If the data and success stories aren’t enough to inspire action, Pope Francis' encyclical Laudato Si' lends some moral authority to the "ban the blowers" movement. He talks about the specific problem of noise pollution in two different paragraphs. And his emphasis on what he calls "integral ecology" is a reminder that what hurts the environment also usually hurts those who are most poor. Fallows, the journalist, writes strongly on this point: "The people breathing [gas-powered leaf blower] fumes all day, and being battered by high-decibel sound within inches of their ears, are disproportionately low-wage and often non-English-speaking. They’re sacrificing themselves to keep some customer's lawn pristine."

Francis in Laudato Si' also calls us to think beyond our own personal choices, as important as those are, and to get involved with community-level environmental justice efforts. "Along with the importance of little everyday gestures, social love moves us to devise larger strategies to halt environmental degradation and to encourage a 'culture of care' which permeates all of society," Francis writes. "When we feel that God is calling us to intervene with others in these social dynamics, we should realize that this too is part of our spirituality, which is an exercise of charity and, as such, matures and sanctifies us."

With their near ubiquity despite having so much stacked against them, it's worth pondering why the blowers are so popular in the first place. Well, they're clearly efficient at removing leaves. And getting all the leaves off your lawn so it looks tidy and your neighbors won't give you disapproving looks is certainly a key autumn value in American suburbia.

As we work to change laws, we can also try to change hearts. Challenge mindless adherence to the spotless-lawn doctrine — especially if you notice it in yourself, as I do. Fight the American obsession with efficiency at any cost by grabbing a rake and doing something slowly, just to see what that feels like. Simply letting the leaves lie there is a good option, too.

I did some slow, low-tech yard cleanup myself a couple of weeks ago. I raked our walnut tree's vibrant yellow leaves into piles then watched as a stiff breeze recovered the lawn instantly. The piles I was able to pull together again were promptly scattered by my leaf-hopping young children. I felt like Sisyphus rolling his ball up the hill for eternity, making no progress at all.

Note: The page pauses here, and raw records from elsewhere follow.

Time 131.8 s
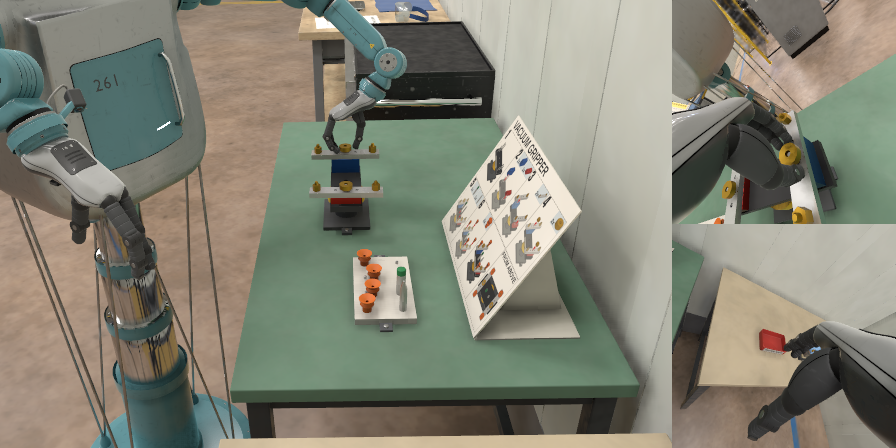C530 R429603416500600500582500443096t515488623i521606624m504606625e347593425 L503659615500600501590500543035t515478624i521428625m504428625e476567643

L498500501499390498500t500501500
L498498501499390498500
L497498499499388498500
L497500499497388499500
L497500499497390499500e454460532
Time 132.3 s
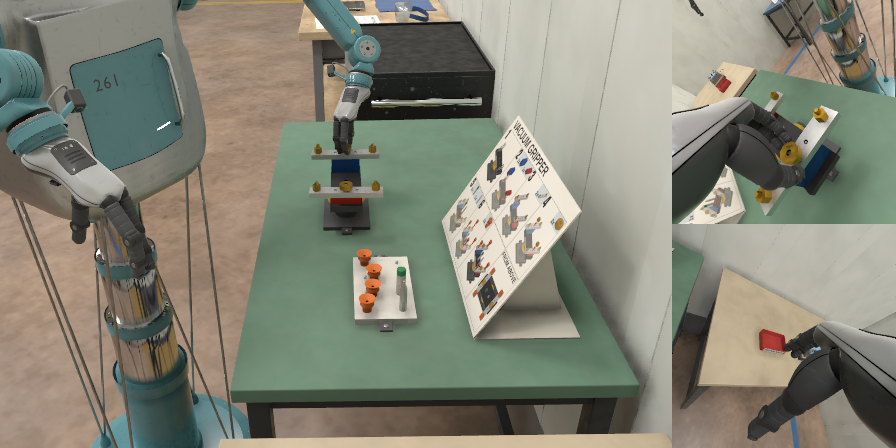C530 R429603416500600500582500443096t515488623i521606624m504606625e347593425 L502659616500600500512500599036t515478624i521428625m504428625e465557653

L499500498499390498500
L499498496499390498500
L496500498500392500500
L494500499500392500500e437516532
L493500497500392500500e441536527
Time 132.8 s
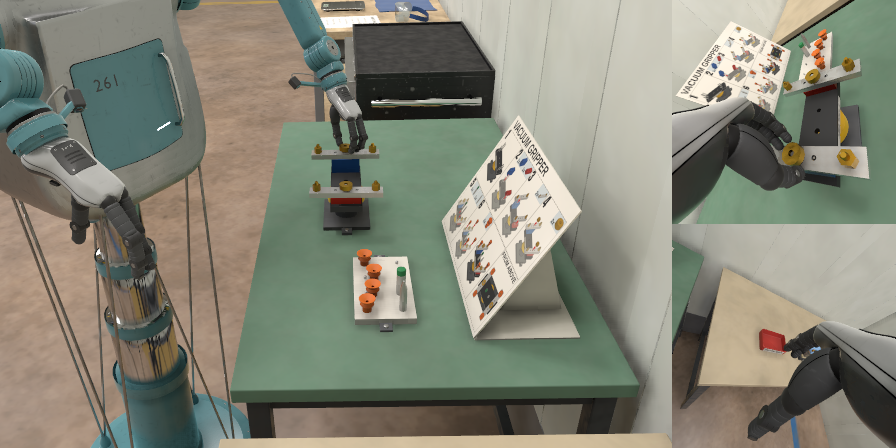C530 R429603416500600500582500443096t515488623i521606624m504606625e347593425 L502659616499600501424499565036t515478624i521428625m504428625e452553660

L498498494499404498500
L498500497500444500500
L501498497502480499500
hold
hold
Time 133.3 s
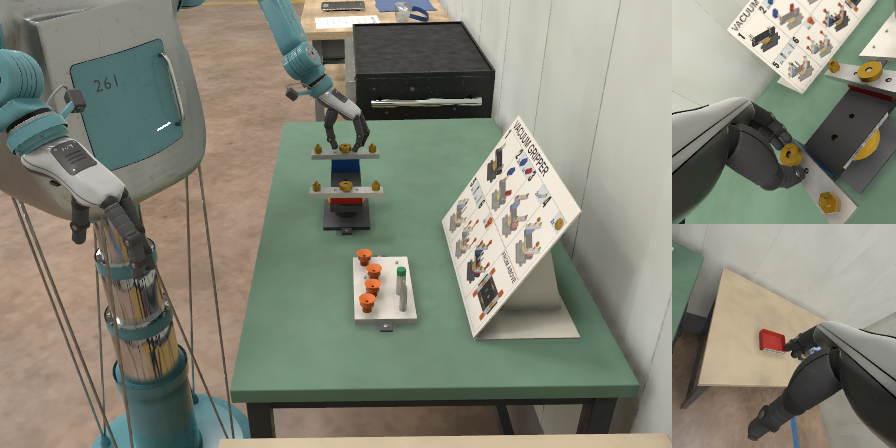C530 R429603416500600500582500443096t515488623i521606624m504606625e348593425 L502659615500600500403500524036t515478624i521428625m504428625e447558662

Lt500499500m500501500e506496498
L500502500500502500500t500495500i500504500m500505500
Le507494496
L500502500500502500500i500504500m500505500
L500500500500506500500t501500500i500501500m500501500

But then, as I leaned on my rake for a moment and admired the leaves falling and my kids goofing around, I remembered what Albert Camus wrote about the ancient myth: "The struggle itself... is enough to fill a man's heart. One must imagine Sisyphus happy." I was happy. It was a nice scene. And if I had been using a gas-powered leaf blower, the kids would've been hiding inside and I would've hated every minute.